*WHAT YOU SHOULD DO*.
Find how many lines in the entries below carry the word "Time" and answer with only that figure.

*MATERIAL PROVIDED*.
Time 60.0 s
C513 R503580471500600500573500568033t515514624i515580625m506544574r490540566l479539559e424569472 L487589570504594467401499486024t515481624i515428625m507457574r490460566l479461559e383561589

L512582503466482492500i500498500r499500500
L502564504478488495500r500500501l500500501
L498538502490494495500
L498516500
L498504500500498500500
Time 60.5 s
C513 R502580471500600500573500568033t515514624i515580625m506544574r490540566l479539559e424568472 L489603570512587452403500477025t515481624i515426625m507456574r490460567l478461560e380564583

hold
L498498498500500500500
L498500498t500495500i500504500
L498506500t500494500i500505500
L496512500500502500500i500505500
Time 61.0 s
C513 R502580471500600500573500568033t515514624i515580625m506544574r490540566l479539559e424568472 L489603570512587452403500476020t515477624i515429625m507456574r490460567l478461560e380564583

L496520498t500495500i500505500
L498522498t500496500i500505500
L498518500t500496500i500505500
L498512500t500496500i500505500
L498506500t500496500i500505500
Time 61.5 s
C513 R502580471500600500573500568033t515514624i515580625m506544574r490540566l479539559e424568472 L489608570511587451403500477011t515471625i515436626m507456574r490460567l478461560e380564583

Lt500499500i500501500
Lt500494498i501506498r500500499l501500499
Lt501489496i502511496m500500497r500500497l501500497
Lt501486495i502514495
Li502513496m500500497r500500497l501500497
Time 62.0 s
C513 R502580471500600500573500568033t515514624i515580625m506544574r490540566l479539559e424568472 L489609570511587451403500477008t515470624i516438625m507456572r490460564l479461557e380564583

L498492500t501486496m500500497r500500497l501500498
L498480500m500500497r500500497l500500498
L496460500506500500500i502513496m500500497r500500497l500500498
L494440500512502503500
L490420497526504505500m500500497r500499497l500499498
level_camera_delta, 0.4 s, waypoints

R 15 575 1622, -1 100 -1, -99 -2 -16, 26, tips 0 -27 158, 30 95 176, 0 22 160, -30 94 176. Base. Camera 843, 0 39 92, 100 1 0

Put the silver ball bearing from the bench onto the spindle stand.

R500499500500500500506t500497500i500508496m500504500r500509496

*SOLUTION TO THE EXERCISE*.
5